After I was diagnosed with pulmonary fibrosis, I began evaluating the best way to spend the precious time and energy I have left. Against a backdrop of grief, I made a list of the things I wanted to complete before I passed. Some goals involved increasing my quality of life, spending time with family and friends, and taking care of business.

Dreading this step

Kim and Joany

(Courtesy of Kim Fredrickson)

One of the things on my list was taking care of funeral arrangements so my family didn’t have to do it when I passed. Honestly, I’ve been putting this off, because I thought it would be so hard to do.

My good friend Joany died four years ago from cancer, and she shared a lot with me about her dying process. She had an awful experience picking out a burial plot, and I couldn’t get it out of my mind. She and her husband went to look at plots, and the caretaker went on and on about all the people he knew who had died of cancer, and how much pain they went through. It was so awful for her. She was so ill that she didn’t have the strength to tell him to stop.

A plan

Through tears, I told my husband that I didn’t want to go through something like that. He’s a great problem solver, so I asked him to help me come up with a plan should that happen to us when looking at plots. He did. He said we should present ourselves as a retired couple who are taking care of concerns such as updating our trust, consolidating our finances, and making funeral arrangements. All true.

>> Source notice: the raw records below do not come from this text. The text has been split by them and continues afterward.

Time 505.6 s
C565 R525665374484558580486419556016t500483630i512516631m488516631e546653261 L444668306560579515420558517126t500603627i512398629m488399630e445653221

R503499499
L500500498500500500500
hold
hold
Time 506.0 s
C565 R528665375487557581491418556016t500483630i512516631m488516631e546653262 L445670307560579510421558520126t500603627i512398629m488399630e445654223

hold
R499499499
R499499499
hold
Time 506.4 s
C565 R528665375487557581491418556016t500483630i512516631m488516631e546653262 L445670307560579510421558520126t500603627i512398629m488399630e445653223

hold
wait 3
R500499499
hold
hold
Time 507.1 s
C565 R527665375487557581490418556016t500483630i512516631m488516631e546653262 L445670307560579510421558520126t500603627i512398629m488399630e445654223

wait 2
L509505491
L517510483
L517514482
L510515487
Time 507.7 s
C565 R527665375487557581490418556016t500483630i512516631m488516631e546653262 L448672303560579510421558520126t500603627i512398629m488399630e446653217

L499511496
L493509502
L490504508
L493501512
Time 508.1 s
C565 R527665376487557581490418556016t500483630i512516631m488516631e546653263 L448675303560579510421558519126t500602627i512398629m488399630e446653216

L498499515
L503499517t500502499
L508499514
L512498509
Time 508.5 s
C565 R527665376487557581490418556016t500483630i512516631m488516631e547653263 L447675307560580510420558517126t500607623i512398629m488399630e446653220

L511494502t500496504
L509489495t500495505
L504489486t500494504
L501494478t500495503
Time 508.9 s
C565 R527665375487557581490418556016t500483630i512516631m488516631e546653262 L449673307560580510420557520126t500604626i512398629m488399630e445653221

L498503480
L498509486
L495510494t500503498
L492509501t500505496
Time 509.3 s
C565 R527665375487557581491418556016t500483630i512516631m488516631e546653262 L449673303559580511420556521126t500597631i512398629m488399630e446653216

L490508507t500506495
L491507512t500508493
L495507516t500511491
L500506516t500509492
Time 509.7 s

He said we shouldn’t share that I have a terminal illness or share anything personal that would invite comments or questions. If someone asked about my oxygen, I’d say I need a little when I move around and leave it at that.

Easier than expected

(Photo by Kim Fredrickson)

I felt a lot better about going to look at burial plots after talking with him. We just got back and it was so much easier than I expected. Whew! Thanks, God!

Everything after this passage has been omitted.